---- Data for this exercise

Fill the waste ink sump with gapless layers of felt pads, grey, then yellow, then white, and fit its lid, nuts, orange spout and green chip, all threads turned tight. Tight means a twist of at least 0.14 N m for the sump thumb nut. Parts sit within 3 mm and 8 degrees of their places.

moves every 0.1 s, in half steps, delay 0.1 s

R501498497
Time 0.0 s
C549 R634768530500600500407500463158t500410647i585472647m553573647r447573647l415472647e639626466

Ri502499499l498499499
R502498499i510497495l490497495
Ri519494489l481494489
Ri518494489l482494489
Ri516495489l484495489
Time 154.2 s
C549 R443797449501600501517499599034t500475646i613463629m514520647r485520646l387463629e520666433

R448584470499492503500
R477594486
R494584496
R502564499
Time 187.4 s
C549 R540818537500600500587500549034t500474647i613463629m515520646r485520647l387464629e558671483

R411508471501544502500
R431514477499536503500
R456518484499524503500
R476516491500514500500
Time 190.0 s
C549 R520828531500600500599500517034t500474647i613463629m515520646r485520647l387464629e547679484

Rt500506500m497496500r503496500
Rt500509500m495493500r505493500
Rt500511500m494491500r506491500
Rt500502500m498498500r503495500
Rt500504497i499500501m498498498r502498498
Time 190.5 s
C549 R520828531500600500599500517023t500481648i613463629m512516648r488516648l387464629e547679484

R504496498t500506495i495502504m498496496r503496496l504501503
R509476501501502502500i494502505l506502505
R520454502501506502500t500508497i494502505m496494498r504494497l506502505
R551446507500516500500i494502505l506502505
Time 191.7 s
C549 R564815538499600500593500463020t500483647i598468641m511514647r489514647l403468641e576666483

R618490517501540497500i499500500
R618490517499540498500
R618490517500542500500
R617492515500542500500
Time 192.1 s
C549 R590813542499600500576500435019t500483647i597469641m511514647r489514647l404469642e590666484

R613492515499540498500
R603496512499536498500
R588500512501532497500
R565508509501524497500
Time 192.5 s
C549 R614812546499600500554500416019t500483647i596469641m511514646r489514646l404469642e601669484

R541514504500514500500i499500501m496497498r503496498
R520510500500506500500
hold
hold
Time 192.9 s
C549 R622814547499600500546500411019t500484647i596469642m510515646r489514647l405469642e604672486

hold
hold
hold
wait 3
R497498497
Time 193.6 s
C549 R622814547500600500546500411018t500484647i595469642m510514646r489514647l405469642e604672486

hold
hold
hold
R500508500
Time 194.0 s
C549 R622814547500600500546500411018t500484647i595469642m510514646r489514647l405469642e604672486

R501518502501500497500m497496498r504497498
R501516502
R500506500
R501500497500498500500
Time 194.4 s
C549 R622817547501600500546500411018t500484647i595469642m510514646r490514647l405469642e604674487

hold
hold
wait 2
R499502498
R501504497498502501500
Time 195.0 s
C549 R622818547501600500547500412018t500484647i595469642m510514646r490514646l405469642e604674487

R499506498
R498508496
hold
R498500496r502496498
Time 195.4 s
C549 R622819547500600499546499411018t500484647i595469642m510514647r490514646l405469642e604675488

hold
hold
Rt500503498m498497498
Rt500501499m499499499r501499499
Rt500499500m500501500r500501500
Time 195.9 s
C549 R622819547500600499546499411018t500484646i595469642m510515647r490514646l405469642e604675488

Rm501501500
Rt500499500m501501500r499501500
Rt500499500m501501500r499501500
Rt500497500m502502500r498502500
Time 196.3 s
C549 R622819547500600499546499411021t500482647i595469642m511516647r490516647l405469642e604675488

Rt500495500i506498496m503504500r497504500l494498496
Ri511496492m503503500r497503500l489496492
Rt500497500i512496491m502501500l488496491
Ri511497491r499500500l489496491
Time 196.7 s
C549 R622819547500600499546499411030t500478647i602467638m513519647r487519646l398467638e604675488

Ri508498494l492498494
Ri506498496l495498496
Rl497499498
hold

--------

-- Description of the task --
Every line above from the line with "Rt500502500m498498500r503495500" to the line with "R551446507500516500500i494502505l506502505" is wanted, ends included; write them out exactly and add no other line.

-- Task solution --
Rt500502500m498498500r503495500
Rt500504497i499500501m498498498r502498498
Time 190.5 s
C549 R520828531500600500599500517023t500481648i613463629m512516648r488516648l387464629e547679484

R504496498t500506495i495502504m498496496r503496496l504501503
R509476501501502502500i494502505l506502505
R520454502501506502500t500508497i494502505m496494498r504494497l506502505
R551446507500516500500i494502505l506502505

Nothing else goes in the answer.